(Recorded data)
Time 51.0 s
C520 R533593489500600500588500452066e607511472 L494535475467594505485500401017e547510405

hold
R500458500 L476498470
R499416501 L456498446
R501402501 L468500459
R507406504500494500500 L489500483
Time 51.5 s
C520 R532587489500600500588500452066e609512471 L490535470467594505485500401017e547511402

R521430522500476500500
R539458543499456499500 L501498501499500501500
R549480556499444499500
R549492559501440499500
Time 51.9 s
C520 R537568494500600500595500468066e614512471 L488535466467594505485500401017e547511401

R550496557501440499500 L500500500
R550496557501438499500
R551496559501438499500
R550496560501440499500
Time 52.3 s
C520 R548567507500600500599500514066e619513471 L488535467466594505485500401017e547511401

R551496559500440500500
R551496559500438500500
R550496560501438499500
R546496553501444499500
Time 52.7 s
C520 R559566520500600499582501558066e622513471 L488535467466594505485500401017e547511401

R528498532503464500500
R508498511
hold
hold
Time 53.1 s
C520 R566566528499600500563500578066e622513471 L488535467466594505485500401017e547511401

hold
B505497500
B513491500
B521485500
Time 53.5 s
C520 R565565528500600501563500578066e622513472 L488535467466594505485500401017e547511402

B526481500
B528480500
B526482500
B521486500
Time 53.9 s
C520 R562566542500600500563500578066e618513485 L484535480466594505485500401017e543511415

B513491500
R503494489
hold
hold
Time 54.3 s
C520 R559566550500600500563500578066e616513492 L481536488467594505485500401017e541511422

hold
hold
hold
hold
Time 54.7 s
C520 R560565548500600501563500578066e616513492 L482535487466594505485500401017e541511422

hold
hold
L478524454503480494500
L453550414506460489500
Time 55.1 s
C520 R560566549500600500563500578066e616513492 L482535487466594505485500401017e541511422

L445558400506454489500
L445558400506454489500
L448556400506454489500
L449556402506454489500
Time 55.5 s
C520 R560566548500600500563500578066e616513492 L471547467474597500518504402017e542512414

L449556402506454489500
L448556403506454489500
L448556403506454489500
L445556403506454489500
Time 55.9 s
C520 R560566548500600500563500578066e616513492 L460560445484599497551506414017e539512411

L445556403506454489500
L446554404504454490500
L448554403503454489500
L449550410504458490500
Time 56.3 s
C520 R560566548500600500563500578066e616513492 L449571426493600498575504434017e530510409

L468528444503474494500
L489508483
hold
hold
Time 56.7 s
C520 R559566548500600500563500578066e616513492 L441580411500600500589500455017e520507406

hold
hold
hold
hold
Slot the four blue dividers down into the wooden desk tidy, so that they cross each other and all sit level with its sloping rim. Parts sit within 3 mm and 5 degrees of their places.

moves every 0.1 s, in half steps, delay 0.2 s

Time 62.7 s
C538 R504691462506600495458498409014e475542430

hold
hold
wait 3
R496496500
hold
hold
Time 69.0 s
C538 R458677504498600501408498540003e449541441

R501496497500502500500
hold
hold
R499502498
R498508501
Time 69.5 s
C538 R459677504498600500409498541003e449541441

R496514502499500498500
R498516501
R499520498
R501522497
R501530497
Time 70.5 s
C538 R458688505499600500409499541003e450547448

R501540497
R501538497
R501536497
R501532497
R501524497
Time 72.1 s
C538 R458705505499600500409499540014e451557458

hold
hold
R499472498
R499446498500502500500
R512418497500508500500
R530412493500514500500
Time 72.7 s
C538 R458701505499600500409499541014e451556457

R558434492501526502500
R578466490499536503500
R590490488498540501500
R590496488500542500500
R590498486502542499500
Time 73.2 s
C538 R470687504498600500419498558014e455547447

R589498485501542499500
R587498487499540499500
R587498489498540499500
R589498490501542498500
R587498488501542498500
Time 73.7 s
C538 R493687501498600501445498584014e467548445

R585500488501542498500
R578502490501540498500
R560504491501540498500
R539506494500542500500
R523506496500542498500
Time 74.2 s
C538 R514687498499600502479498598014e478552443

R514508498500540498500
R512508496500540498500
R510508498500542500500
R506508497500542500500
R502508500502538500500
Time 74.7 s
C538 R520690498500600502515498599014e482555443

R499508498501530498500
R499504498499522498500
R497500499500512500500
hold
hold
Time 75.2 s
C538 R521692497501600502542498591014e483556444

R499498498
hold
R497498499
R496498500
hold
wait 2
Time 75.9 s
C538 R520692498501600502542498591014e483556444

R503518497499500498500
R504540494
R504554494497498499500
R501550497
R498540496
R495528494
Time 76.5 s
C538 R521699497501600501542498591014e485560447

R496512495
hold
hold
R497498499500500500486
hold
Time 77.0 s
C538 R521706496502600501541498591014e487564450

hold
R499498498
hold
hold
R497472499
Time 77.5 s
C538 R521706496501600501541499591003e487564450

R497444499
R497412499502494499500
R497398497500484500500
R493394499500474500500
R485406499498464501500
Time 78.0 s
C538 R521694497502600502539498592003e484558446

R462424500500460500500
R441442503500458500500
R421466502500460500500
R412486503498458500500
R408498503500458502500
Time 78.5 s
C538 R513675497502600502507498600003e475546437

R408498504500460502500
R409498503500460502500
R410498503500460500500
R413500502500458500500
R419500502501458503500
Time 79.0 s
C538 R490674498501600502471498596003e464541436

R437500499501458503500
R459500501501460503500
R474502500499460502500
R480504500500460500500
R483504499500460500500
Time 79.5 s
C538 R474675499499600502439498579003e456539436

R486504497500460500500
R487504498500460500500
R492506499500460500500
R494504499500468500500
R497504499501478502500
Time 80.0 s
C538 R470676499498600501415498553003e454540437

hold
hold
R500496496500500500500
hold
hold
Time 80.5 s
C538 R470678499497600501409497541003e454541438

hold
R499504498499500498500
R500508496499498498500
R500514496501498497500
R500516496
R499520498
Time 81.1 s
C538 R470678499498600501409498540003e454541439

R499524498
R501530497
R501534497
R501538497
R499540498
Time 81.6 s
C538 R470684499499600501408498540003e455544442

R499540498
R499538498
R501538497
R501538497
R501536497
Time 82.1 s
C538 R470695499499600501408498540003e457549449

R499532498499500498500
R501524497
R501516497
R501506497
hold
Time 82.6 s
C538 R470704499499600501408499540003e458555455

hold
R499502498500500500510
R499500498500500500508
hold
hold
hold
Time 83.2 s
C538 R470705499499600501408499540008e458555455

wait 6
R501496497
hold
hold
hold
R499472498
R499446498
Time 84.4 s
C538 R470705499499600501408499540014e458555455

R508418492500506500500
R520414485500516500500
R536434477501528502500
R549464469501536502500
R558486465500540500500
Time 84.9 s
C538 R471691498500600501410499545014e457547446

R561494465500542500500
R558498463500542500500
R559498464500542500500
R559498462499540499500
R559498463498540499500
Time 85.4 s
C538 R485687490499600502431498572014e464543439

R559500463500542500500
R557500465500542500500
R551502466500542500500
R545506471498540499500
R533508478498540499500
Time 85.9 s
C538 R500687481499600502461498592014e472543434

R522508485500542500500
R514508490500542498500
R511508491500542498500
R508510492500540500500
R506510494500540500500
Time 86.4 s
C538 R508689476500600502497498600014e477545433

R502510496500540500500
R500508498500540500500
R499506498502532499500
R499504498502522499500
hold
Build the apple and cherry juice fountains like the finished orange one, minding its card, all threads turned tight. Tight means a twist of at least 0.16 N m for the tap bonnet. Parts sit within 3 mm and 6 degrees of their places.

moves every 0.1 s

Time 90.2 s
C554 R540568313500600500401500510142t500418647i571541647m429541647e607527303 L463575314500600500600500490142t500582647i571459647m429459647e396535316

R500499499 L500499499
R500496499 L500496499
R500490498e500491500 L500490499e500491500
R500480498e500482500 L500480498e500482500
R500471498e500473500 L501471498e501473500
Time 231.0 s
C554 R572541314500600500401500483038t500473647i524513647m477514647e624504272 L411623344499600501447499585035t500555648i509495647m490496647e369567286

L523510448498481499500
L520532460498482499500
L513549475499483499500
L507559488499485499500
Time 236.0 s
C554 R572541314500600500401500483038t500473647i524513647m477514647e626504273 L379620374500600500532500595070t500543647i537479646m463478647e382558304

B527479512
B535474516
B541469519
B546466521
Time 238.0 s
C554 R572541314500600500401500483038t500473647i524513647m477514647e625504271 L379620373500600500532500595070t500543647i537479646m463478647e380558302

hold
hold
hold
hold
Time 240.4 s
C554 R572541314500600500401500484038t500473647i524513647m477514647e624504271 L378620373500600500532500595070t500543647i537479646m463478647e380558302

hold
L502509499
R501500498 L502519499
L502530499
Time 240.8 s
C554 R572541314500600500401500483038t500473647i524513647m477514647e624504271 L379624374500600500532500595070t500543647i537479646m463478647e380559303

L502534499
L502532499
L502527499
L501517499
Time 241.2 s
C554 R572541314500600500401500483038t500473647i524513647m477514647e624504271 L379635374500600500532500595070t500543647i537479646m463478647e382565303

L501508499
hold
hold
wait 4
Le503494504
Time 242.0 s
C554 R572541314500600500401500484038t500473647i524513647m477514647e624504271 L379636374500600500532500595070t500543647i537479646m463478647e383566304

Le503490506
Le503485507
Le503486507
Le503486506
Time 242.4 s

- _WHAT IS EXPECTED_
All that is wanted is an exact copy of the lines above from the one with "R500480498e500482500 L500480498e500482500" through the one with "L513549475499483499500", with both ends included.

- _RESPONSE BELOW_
R500480498e500482500 L500480498e500482500
R500471498e500473500 L501471498e501473500
Time 231.0 s
C554 R572541314500600500401500483038t500473647i524513647m477514647e624504272 L411623344499600501447499585035t500555648i509495647m490496647e369567286

L523510448498481499500
L520532460498482499500
L513549475499483499500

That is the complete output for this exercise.